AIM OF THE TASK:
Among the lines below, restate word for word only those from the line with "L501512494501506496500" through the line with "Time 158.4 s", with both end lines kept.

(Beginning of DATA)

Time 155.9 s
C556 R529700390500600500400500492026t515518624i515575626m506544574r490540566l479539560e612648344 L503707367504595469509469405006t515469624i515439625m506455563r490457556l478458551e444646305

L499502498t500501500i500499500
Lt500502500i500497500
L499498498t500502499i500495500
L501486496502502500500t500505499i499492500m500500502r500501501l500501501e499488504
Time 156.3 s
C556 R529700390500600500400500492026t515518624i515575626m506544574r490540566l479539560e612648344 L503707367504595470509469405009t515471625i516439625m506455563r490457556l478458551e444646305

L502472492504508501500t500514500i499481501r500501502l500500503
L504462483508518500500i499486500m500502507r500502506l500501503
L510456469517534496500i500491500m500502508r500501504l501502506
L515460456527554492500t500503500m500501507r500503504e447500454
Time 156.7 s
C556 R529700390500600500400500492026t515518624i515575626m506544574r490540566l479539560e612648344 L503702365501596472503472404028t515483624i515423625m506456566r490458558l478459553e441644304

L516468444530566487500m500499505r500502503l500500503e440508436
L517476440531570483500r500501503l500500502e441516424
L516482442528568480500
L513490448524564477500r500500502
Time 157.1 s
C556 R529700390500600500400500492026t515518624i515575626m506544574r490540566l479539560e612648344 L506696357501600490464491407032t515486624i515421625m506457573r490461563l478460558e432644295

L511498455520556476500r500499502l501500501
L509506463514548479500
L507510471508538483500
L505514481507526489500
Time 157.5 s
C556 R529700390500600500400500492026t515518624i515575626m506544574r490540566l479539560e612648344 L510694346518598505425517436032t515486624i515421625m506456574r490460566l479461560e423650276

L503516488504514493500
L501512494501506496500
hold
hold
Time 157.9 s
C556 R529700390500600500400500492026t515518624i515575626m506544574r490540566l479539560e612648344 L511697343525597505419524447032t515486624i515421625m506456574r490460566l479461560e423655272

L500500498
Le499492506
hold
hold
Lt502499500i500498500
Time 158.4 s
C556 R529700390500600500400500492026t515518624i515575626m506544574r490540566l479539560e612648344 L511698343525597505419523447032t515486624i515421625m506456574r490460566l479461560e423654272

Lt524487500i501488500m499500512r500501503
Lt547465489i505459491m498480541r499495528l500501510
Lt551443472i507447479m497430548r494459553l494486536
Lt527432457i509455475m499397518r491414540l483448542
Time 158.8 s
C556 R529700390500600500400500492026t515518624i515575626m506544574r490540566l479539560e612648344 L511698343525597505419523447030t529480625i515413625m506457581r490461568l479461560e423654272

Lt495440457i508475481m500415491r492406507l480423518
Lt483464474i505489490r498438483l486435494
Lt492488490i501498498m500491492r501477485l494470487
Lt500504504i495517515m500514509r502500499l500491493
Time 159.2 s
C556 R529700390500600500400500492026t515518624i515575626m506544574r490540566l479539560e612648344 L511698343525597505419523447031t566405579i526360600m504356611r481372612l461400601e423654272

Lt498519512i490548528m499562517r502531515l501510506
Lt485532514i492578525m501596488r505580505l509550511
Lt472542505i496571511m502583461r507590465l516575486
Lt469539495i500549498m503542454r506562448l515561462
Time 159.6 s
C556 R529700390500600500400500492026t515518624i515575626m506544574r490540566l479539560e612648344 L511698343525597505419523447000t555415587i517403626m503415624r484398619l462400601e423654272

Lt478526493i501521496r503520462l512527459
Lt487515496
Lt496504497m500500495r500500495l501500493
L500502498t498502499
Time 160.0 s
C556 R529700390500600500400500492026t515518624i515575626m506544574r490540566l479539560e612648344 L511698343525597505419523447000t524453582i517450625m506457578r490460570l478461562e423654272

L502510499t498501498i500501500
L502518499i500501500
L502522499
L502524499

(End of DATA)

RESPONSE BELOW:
L501512494501506496500
hold
hold
Time 157.9 s
C556 R529700390500600500400500492026t515518624i515575626m506544574r490540566l479539560e612648344 L511697343525597505419524447032t515486624i515421625m506456574r490460566l479461560e423655272

L500500498
Le499492506
hold
hold
Lt502499500i500498500
Time 158.4 s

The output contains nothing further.